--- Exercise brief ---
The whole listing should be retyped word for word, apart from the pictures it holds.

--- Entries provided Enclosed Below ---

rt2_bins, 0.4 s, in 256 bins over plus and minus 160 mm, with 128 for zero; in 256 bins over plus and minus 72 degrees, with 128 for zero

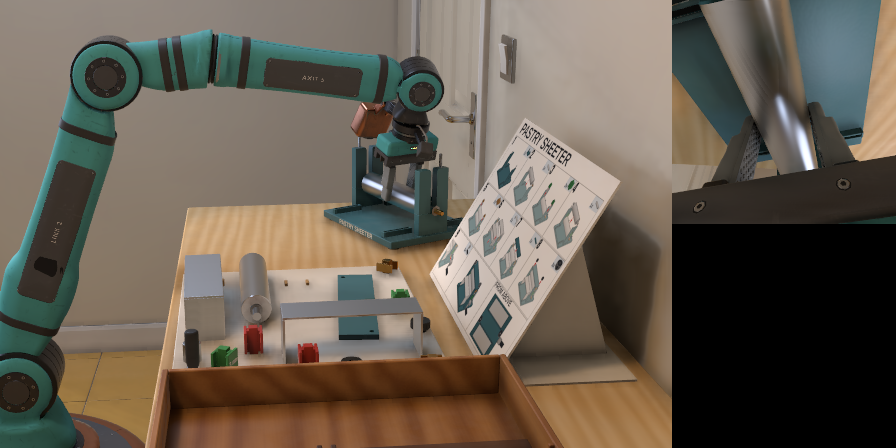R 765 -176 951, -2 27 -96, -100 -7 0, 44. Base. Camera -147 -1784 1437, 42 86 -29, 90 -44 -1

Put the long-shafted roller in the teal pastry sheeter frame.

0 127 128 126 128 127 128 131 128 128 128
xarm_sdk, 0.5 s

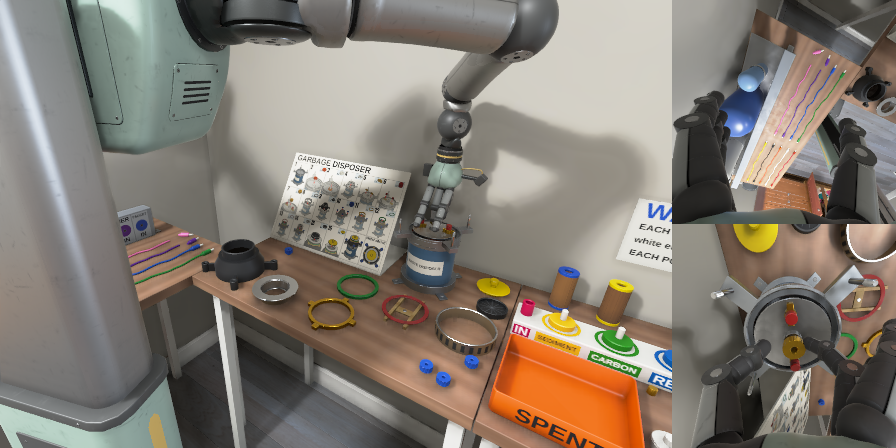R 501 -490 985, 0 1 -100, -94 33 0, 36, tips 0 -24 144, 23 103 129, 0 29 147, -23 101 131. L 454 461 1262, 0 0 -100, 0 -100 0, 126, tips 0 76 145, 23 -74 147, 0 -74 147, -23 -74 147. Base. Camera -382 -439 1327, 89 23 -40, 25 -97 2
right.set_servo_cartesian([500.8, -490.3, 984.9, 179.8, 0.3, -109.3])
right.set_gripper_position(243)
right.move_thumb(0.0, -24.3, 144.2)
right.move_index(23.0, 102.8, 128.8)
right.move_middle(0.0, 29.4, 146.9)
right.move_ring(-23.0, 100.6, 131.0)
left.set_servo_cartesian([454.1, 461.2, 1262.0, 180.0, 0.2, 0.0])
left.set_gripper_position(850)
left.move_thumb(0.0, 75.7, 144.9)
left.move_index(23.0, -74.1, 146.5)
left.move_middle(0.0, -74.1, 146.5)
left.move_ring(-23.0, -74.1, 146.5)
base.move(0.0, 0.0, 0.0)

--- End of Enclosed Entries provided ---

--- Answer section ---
rt2_bins, 0.4 s, in 256 bins over plus and minus 160 mm, with 128 for zero; in 256 bins over plus and minus 72 degrees, with 128 for zero

R 765 -176 951, -2 27 -96, -100 -7 0, 44. Base. Camera -147 -1784 1437, 42 86 -29, 90 -44 -1

Put the long-shafted roller in the teal pastry sheeter frame.

0 127 128 126 128 127 128 131 128 128 128
xarm_sdk, 0.5 s

R 501 -490 985, 0 1 -100, -94 33 0, 36, tips 0 -24 144, 23 103 129, 0 29 147, -23 101 131. L 454 461 1262, 0 0 -100, 0 -100 0, 126, tips 0 76 145, 23 -74 147, 0 -74 147, -23 -74 147. Base. Camera -382 -439 1327, 89 23 -40, 25 -97 2
right.set_servo_cartesian([500.8, -490.3, 984.9, 179.8, 0.3, -109.3])
right.set_gripper_position(243)
right.move_thumb(0.0, -24.3, 144.2)
right.move_index(23.0, 102.8, 128.8)
right.move_middle(0.0, 29.4, 146.9)
right.move_ring(-23.0, 100.6, 131.0)
left.set_servo_cartesian([454.1, 461.2, 1262.0, 180.0, 0.2, 0.0])
left.set_gripper_position(850)
left.move_thumb(0.0, 75.7, 144.9)
left.move_index(23.0, -74.1, 146.5)
left.move_middle(0.0, -74.1, 146.5)
left.move_ring(-23.0, -74.1, 146.5)
base.move(0.0, 0.0, 0.0)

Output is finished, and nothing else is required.